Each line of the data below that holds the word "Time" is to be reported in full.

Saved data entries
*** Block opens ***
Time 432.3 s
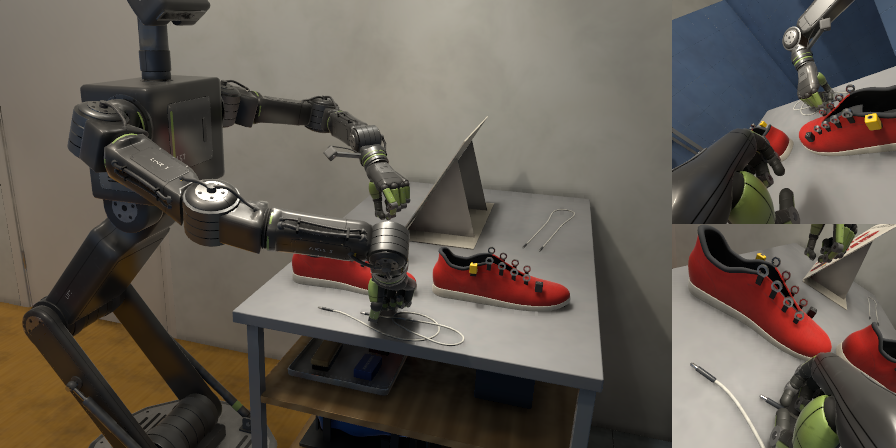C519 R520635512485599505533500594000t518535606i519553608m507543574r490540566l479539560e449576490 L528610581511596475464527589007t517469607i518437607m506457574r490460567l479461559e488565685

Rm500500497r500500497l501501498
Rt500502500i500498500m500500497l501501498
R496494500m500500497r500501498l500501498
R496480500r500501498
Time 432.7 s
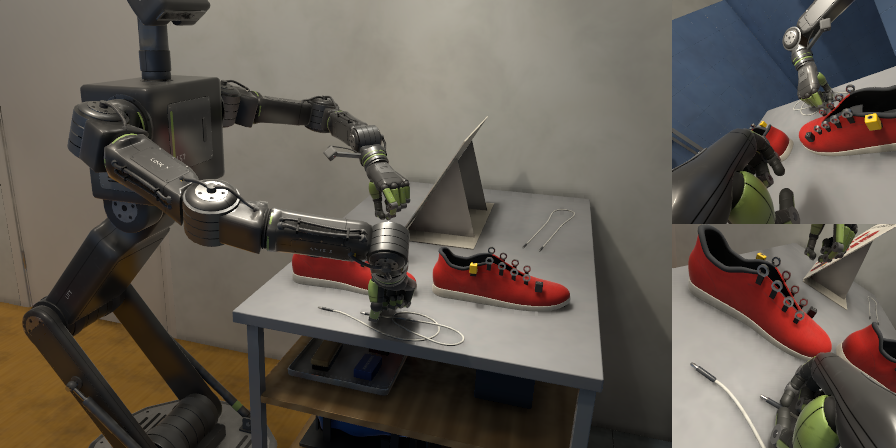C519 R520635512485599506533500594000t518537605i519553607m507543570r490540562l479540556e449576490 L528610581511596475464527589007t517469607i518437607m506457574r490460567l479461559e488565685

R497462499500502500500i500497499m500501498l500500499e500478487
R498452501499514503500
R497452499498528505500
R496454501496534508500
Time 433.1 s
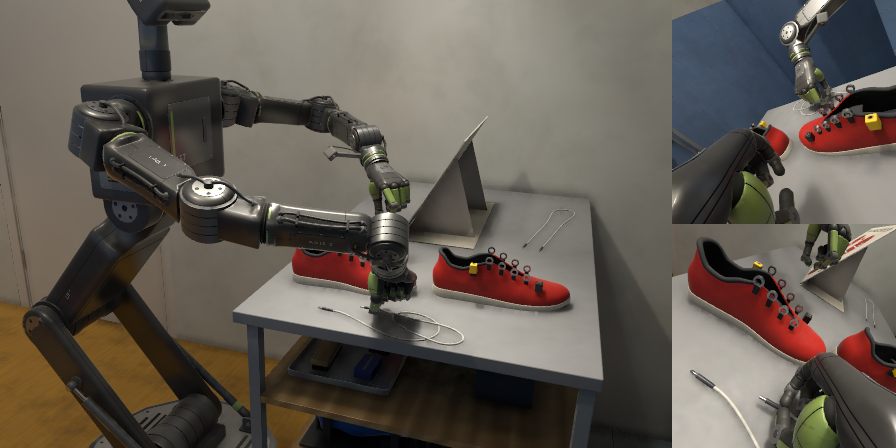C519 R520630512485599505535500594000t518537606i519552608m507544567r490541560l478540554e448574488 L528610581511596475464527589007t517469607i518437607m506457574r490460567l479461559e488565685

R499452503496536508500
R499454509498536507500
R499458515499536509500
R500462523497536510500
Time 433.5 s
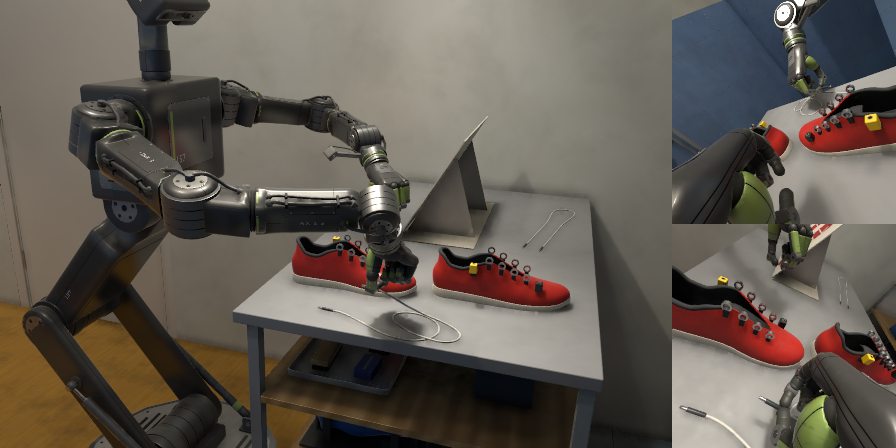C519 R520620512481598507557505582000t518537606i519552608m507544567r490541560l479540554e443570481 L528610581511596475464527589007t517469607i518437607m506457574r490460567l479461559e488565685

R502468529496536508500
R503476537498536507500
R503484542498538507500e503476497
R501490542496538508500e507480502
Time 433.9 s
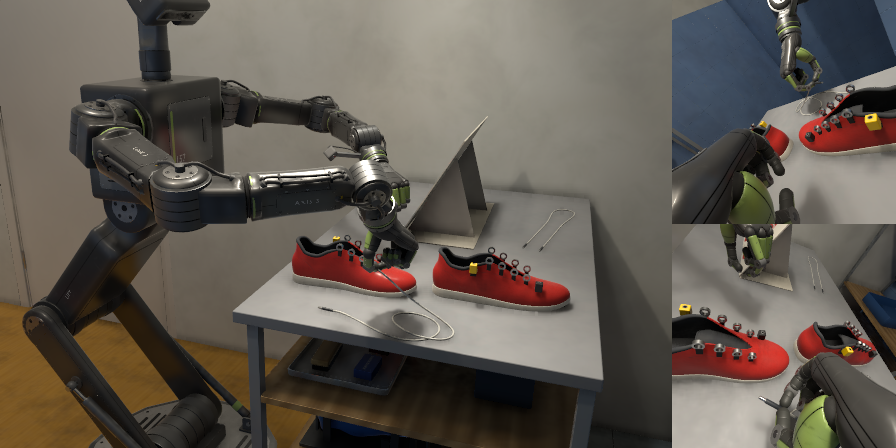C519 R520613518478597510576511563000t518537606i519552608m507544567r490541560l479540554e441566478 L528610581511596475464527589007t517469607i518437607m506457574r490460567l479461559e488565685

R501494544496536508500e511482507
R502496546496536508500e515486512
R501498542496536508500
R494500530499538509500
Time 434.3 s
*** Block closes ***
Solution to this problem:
Time 432.3 s
Time 432.7 s
Time 433.1 s
Time 433.5 s
Time 433.9 s
Time 434.3 s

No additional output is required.